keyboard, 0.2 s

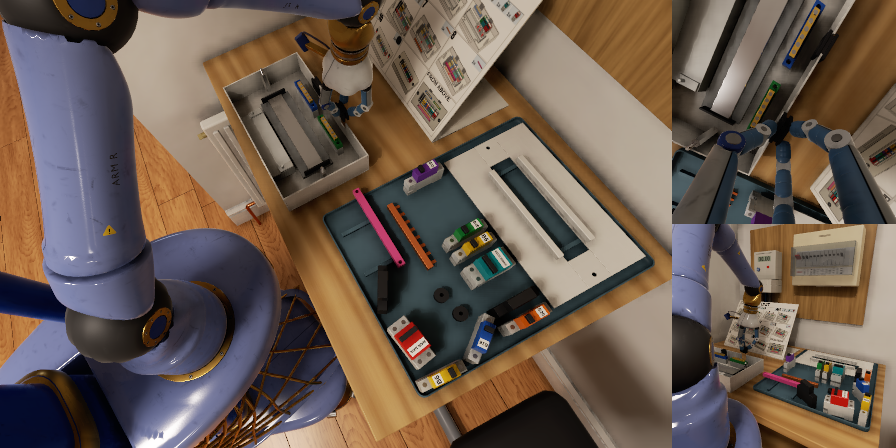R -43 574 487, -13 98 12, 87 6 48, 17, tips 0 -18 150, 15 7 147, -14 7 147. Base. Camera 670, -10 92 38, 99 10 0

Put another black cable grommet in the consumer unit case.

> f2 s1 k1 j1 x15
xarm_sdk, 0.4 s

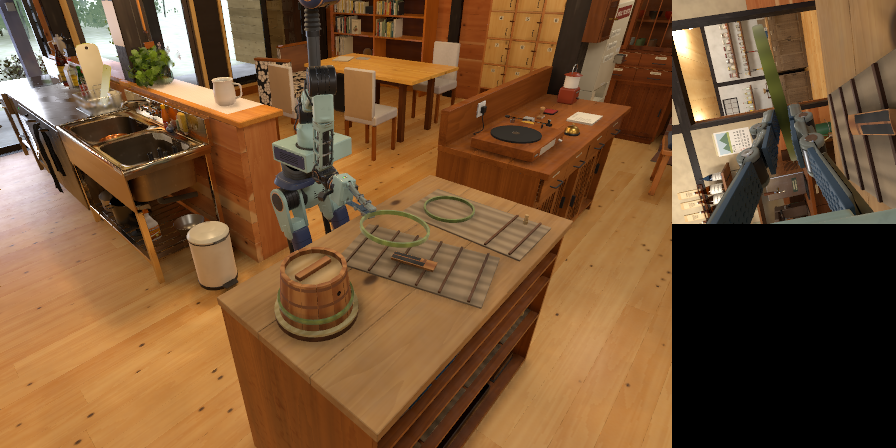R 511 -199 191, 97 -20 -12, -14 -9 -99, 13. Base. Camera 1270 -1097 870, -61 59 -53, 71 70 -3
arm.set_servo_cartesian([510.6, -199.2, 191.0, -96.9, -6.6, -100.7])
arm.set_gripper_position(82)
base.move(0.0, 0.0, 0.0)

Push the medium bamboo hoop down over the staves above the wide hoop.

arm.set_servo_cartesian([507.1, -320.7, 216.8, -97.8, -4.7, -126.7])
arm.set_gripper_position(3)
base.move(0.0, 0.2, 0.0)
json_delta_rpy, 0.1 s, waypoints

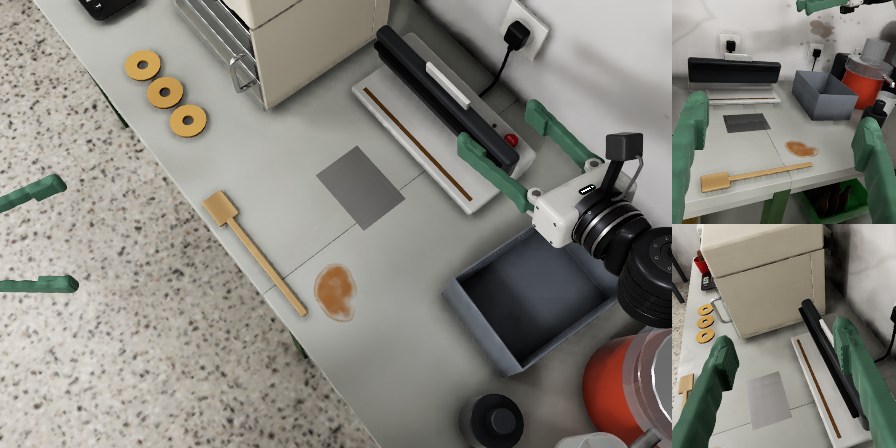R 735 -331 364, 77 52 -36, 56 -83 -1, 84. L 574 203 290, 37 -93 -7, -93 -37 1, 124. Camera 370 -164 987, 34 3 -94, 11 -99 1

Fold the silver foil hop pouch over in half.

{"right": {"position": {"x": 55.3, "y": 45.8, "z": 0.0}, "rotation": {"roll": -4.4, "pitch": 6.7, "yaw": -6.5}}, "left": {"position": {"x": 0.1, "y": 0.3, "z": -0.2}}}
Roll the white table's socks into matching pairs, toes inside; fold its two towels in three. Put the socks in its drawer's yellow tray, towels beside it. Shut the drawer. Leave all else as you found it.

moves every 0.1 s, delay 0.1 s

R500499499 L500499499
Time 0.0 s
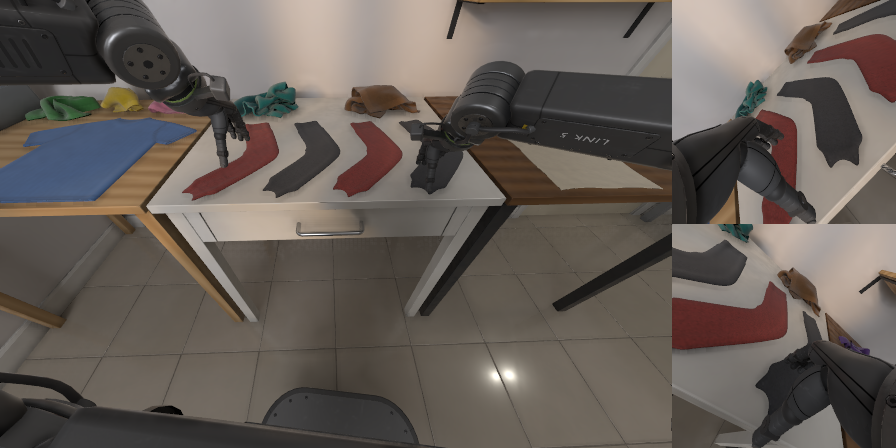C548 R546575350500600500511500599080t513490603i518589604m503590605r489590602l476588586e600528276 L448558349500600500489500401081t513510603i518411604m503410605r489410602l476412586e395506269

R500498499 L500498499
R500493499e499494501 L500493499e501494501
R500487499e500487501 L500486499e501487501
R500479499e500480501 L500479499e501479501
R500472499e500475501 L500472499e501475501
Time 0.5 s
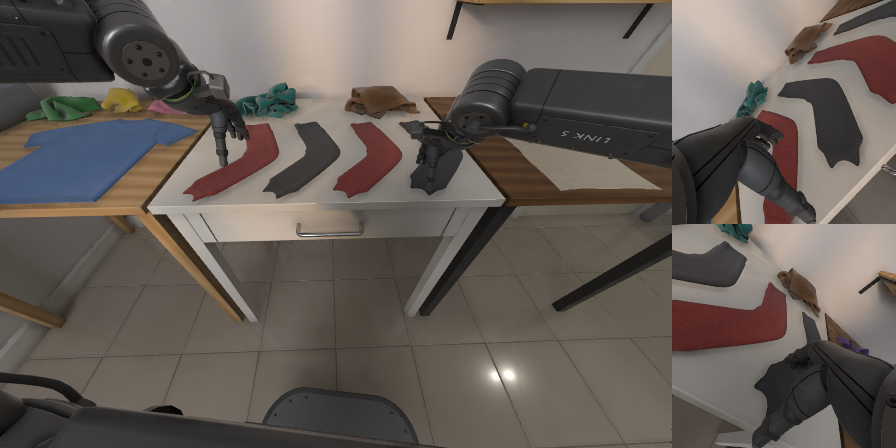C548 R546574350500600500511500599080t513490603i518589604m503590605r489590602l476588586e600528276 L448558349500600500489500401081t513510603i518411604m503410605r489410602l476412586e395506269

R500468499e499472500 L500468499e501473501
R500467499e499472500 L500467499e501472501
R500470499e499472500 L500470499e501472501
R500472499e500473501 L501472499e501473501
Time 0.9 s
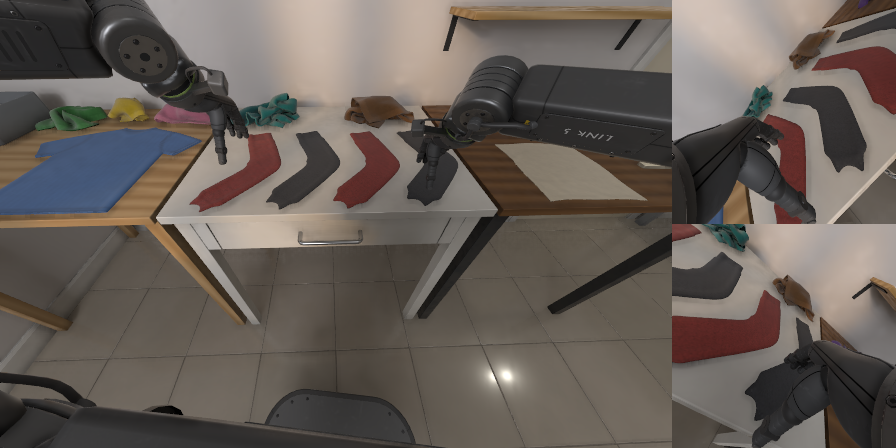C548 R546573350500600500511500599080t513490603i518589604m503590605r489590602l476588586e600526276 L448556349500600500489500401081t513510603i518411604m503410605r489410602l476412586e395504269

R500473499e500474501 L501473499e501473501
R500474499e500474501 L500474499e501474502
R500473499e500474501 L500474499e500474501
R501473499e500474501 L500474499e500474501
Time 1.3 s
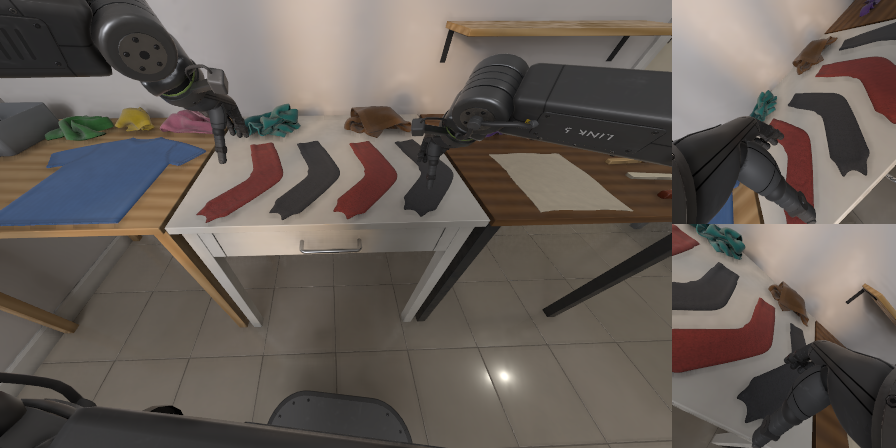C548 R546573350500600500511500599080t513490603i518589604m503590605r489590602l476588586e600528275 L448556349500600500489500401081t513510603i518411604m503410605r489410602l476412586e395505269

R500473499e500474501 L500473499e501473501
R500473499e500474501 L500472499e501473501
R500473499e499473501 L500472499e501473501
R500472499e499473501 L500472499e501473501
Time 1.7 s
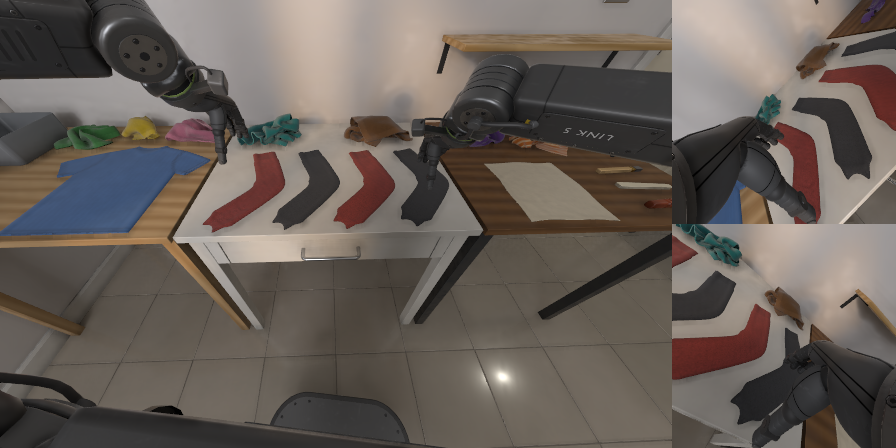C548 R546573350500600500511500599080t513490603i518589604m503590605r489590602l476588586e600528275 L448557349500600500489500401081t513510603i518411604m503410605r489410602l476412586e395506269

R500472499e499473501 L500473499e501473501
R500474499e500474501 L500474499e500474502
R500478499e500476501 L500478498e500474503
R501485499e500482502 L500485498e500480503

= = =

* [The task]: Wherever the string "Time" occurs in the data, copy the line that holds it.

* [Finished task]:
Time 0.0 s
Time 0.5 s
Time 0.9 s
Time 1.3 s
Time 1.7 s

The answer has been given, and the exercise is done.